Ocorre que muitas vezes os dados coletados pelo IBGE não condizem com as pesquisas feitas por institutos regionais e locais, sejam de iniciativa pública ou privada. Este não é um fenômeno apenas brasileiro, tendo sido destacado por Phelan na Venezuela (PHELAN, 2006; 2008). Sobre as disparidades quantitativas entre os dados produzidos sobre favelas por diferentes órgãos públicos, Pasternak-Taschner (2001) e Marques et al. (2003) trazem interessantes reflexões:

As discrepâncias comumente presentes nas informações obtidas dessa forma decorrem do fato que secretarias municipais de Habitação não são necessariamente boas produtoras de dados e tendem a gerar números populacionais díspares (TORRES et al., 2003, grifos meus).

Os dados de favelas coletados por algumas prefeituras municipais e pelo IBGE diferem bastante: em 1991, para o município de São Paulo, em mais de 50%. Trata-se de problemas ligados tanto ao conceito operacional utilizado pelo IBGE, como ao método de coleta. Para o município de São Paulo, há informações detalhadas nas últimas décadas, além das informações censitárias; para a região metropolitana, entretanto, a fonte de dados mais abrangente continua sendo o Censo Demográfico” (PASTERNAK-TASCHNER, 2001, p. 04, grifos meus).

São frequentes também as reclamações dos movimentos sociais alegando o subdimensionamento das favelas. Os questionamentos acerca da metodologia de coleta e da posterior análise ocorrem há várias décadas no Brasil, seja por pesquisadores, seja por movimentos populares, conforme demonstram os estudos de Pasternak (2001; 2016). Em suma, é possível que o processo de coleta censitário leve a distorções da realidade, o que tem sido observado. Percebe-se que tanto o conceito quanto o processo de coleta de dados incorporam problemas que tornam o resultado censitário sujeito a críticas. Apesar disto, não é possível desconsiderar a importância do instrumento.

No caso do Poço da Draga, a disparidade ocorre ao se analisar dados da esfera estadual (Secretaria de Infraestrutura – SEINFRA), da esfera municipal (Secretaria de Infraestrutura – SEINF, 2001 e Fundação Habitacional de Fortaleza – Habitafor, 2013) e federal, o Censo do IBGE, 2010. Esse fato foi notado por alguns moradores do movimento ProPoço, o que gerou insatisfação e vontade de demonstrar a real face da localidade, contrapondo-se a estes instrumentos oficiais.
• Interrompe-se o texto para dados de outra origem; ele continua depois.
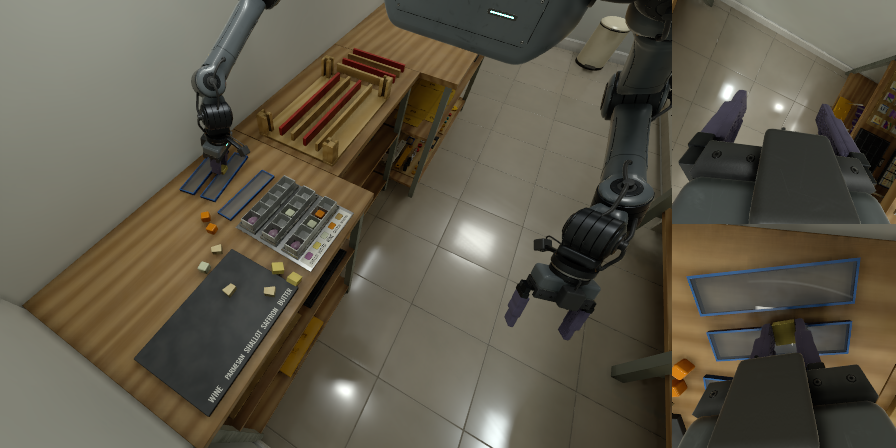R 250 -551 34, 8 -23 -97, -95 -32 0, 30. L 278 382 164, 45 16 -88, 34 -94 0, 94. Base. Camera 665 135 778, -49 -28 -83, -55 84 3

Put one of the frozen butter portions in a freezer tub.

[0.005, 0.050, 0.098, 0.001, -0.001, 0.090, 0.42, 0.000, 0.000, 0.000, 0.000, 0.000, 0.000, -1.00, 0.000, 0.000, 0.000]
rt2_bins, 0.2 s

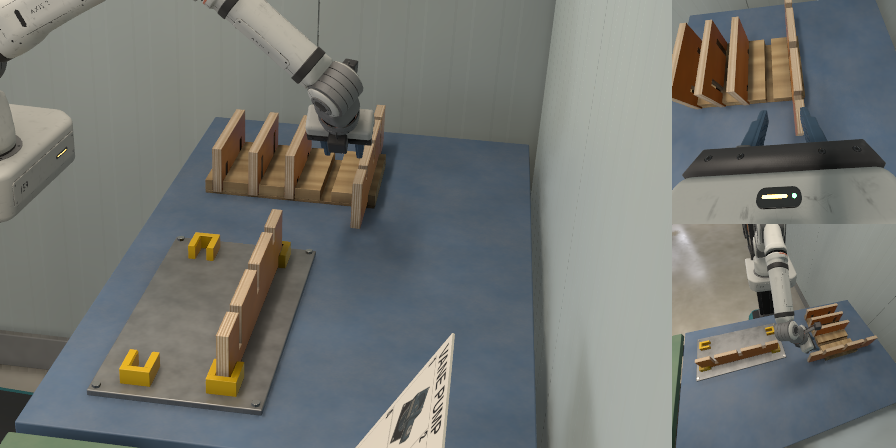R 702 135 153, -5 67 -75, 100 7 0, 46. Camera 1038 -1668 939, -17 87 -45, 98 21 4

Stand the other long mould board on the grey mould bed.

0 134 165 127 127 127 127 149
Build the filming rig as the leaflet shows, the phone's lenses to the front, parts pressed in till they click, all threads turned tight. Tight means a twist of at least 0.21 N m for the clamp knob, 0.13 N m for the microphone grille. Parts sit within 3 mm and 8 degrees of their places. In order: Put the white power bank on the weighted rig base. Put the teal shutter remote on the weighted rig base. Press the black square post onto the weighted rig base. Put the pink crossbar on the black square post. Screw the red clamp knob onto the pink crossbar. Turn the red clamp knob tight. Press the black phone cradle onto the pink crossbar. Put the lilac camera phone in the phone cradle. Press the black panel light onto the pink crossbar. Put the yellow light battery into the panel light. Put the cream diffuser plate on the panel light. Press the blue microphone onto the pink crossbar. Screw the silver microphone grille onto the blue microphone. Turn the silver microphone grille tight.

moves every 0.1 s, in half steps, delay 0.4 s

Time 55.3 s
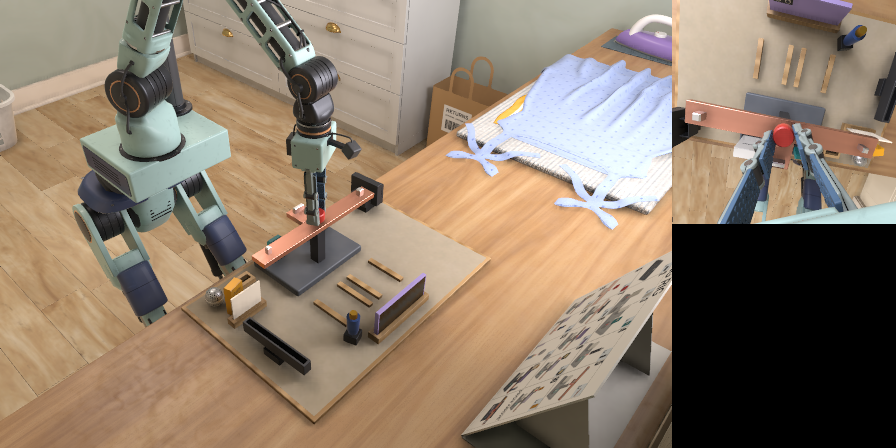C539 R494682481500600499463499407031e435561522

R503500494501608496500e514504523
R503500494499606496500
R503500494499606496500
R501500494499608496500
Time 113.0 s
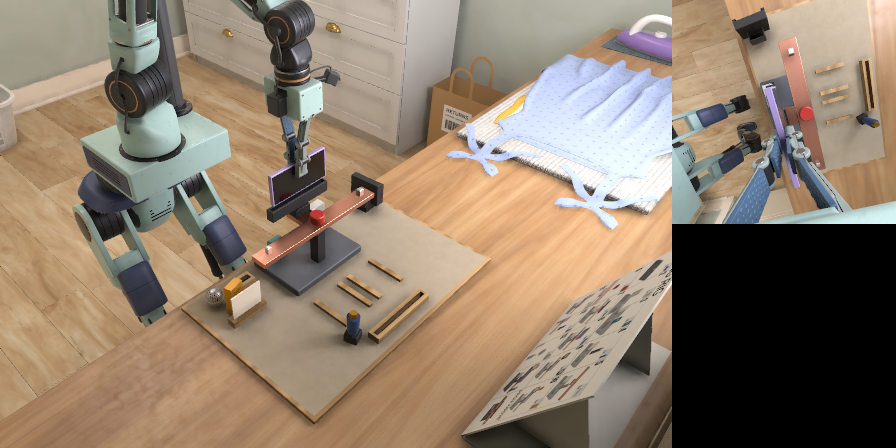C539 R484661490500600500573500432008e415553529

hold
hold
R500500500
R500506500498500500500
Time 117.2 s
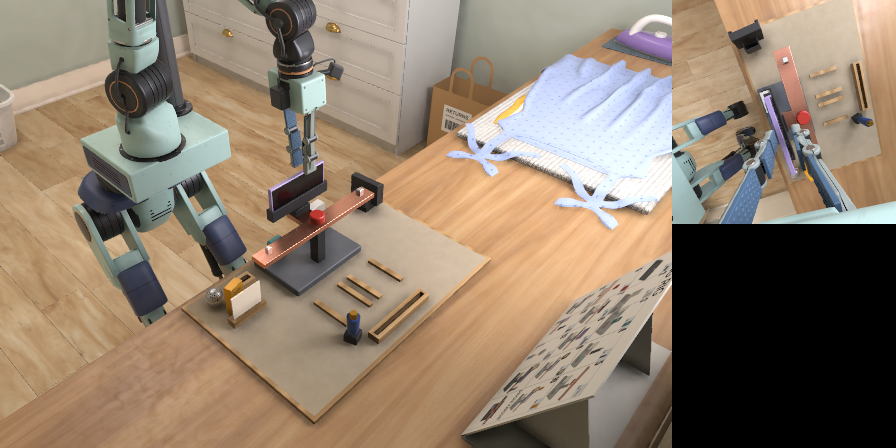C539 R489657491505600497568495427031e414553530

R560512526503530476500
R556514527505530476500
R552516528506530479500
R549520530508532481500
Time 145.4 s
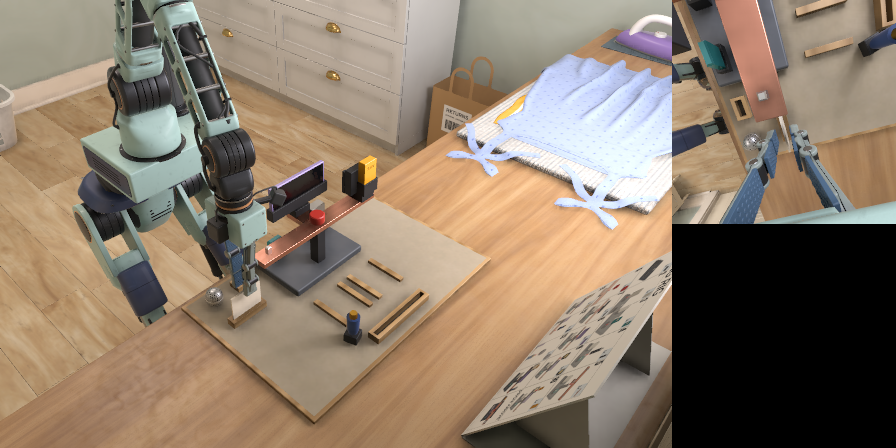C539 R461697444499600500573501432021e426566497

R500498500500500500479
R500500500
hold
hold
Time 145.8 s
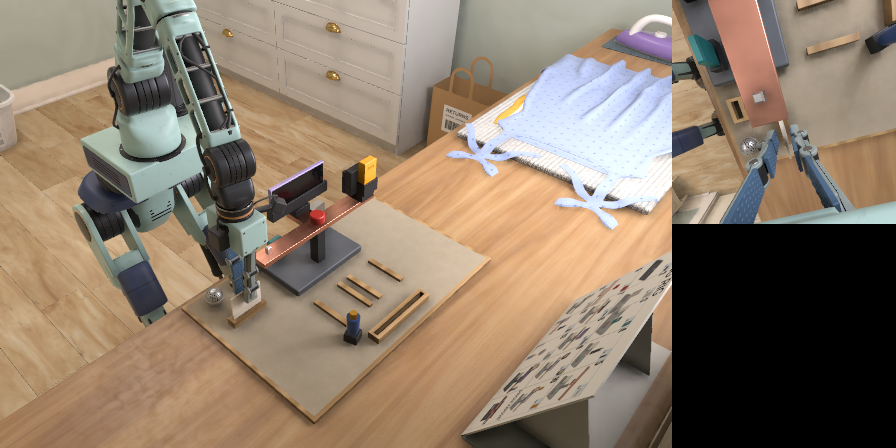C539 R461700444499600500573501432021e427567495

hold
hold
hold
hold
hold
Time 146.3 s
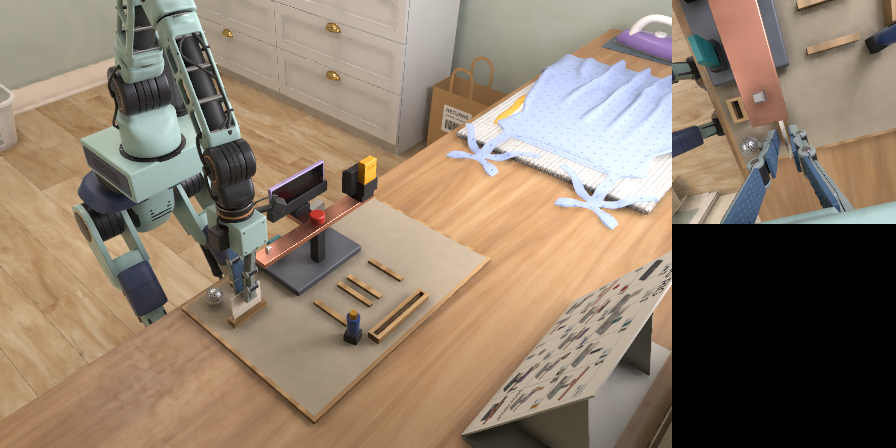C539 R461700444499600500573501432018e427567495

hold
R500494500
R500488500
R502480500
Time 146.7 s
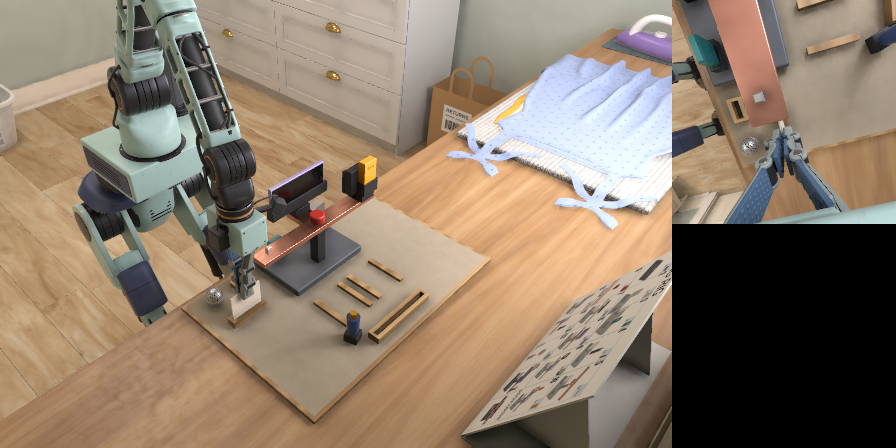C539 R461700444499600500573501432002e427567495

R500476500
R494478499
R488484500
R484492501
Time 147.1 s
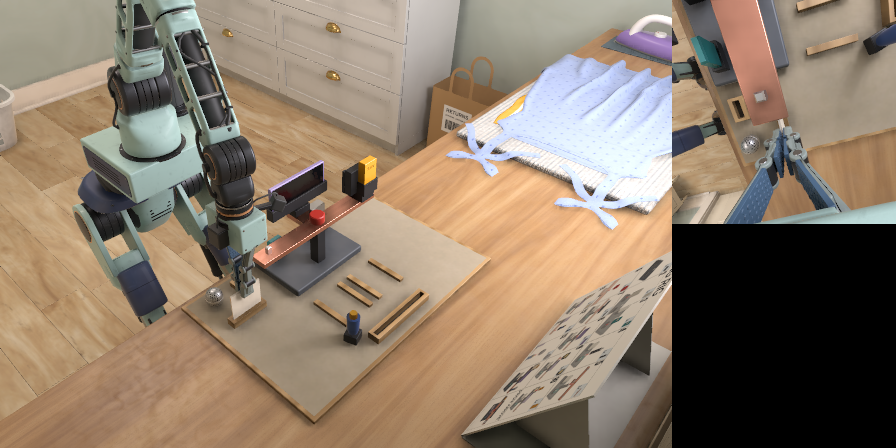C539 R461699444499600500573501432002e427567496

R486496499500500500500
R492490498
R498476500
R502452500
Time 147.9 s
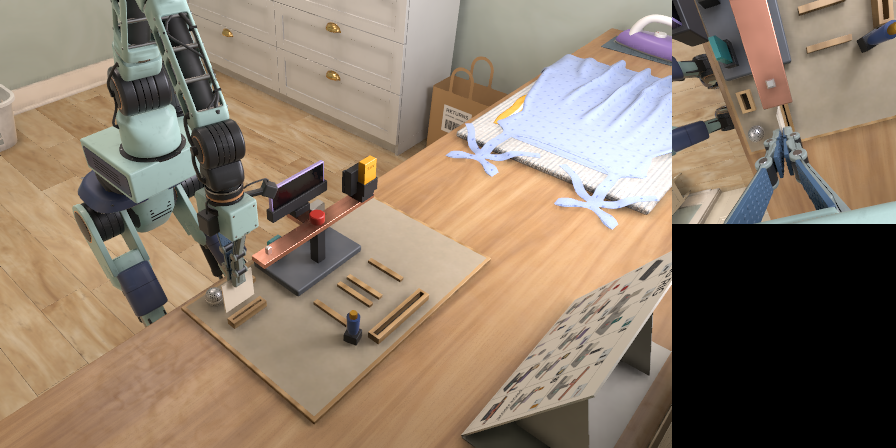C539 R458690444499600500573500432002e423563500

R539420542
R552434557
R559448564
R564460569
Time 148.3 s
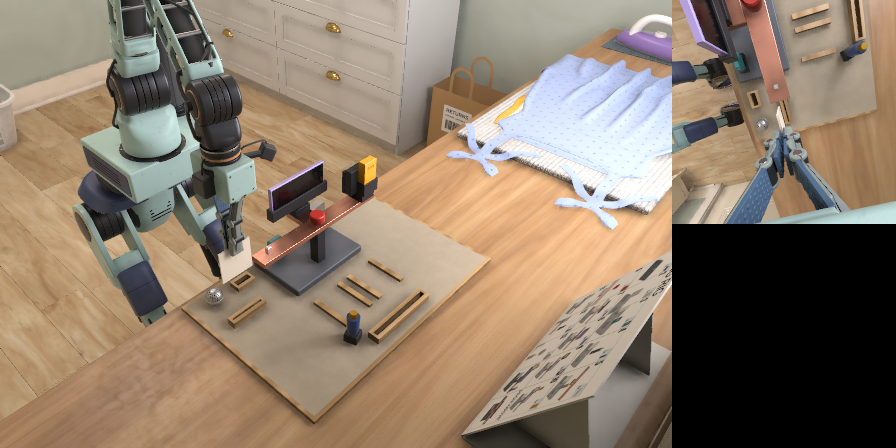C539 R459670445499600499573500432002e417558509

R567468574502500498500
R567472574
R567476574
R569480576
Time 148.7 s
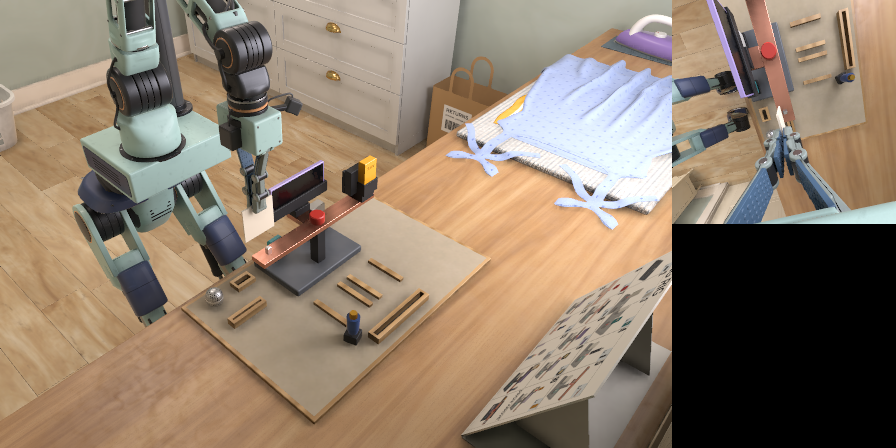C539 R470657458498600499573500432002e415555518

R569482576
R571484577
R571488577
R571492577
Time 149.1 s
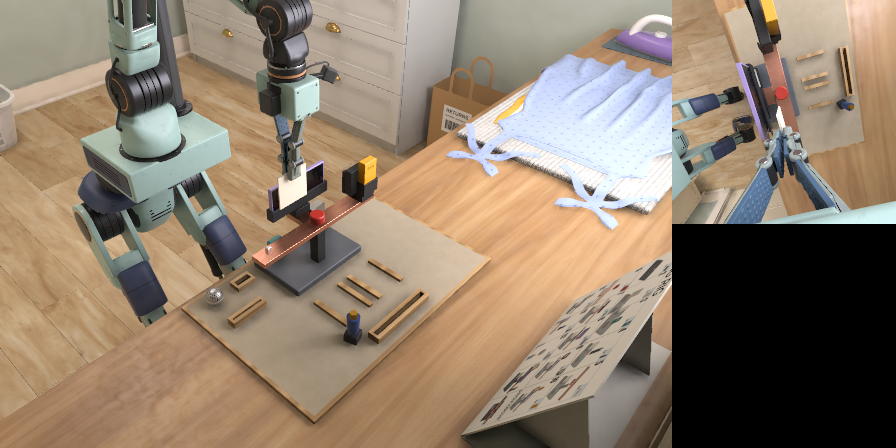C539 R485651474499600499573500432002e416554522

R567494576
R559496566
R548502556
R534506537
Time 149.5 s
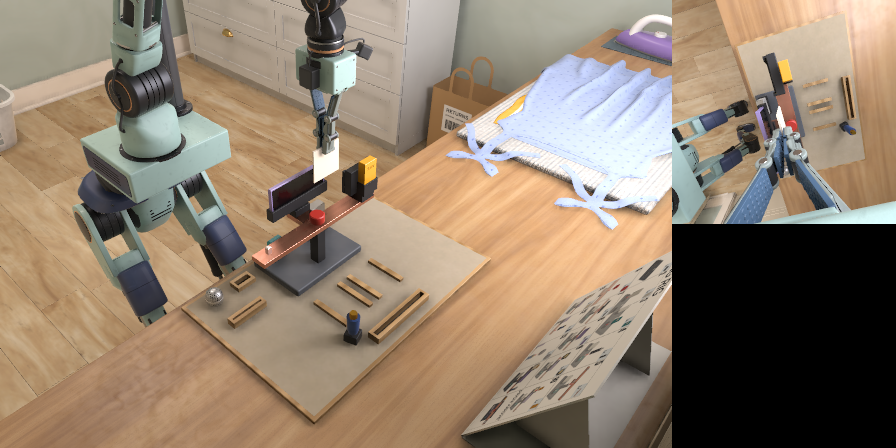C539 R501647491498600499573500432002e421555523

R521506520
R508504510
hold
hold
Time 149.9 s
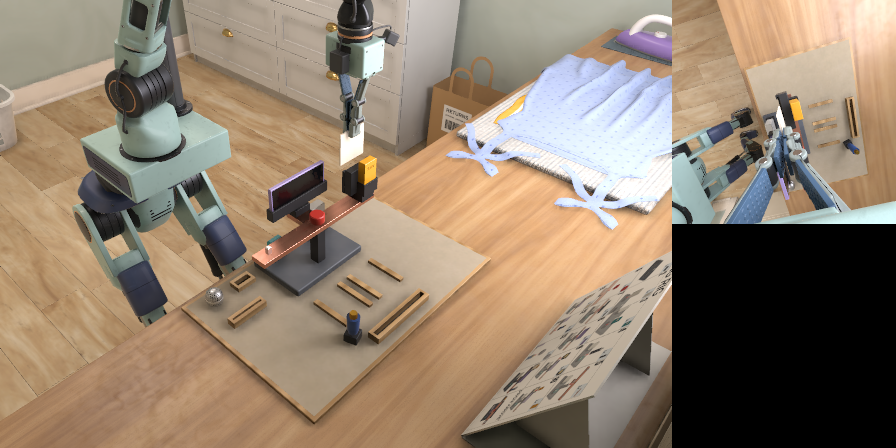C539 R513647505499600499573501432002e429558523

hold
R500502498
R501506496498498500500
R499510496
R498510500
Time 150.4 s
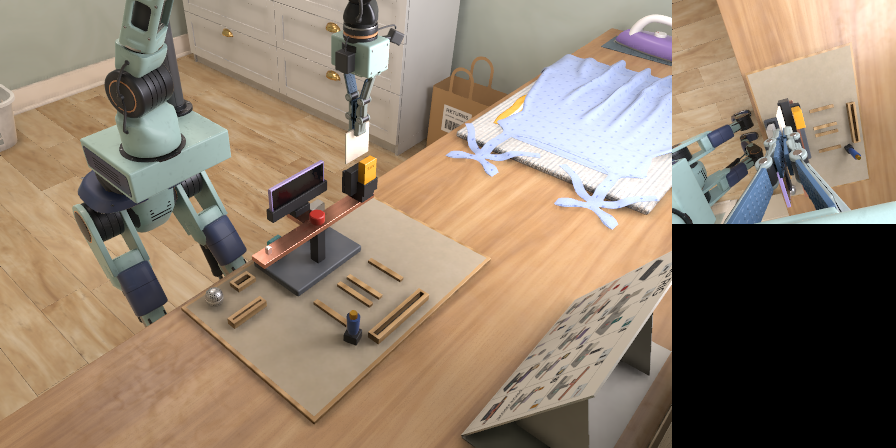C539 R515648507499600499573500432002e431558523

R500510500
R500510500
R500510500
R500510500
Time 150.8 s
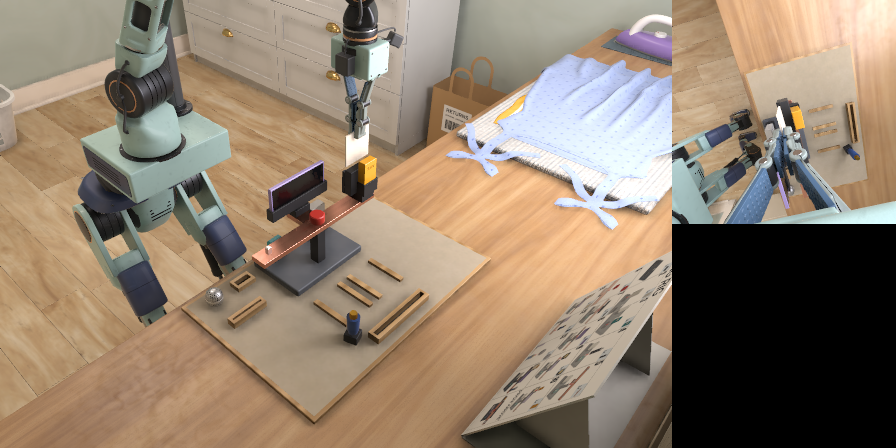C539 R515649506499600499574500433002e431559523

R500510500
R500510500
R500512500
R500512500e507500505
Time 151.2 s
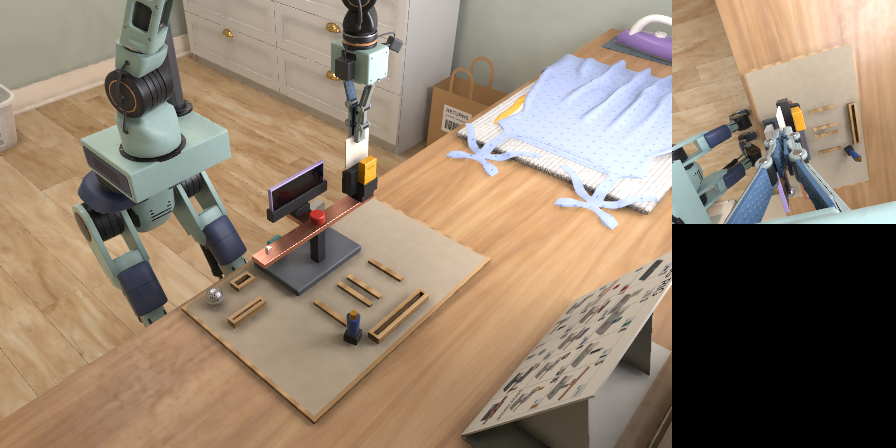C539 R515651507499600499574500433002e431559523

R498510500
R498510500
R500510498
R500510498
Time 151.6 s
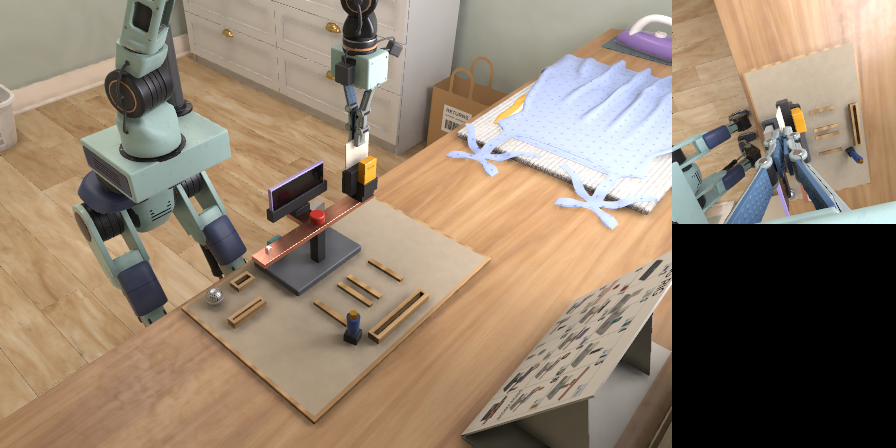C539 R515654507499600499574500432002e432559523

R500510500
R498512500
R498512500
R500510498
Além dos censos gerais, englobando a mais vasta gama de informações (como o censo do IBGE), podem ser realizados instrumentos específicos como os censos de favelas. No Brasil, os estados de São Paulo e Rio de Janeiro foram pioneiros nessa atividade desde o início da década de 1980, na busca por compreender a dimensão e as características dessa forma diferenciada de ocupação urbana, que em alguns municípios chega a abrigar parcelas significativas da população como 20%. Neste sentido, em São Paulo, um grande levantamento foi realizado em 1987 e posteriormente a Universidade de São Paulo (USP) em 1993 detectou que 19% dos residentes em São Paulo moravam em favelas (MARQUES et al., 2003).

Já no Rio de Janeiro, em 1982 a prefeitura realizou um grande levantamento chamado Cadastro de Favelas, que a partir de 1990 passou a ser muito aprimorado, sendo nomeado Sistema de Assentamentos de Baixa Renda (SABREN). Por esse sistema, em 2008 foram catalogadas 1.020 favelas cariocas, o que não coincidia com os dados apurados pelo IBGE nos períodos correspondentes (CAVALLIERI, 2009). É provável que essa disparidade estatística tenha a ver com as dificuldades metodológicas ora apontadas.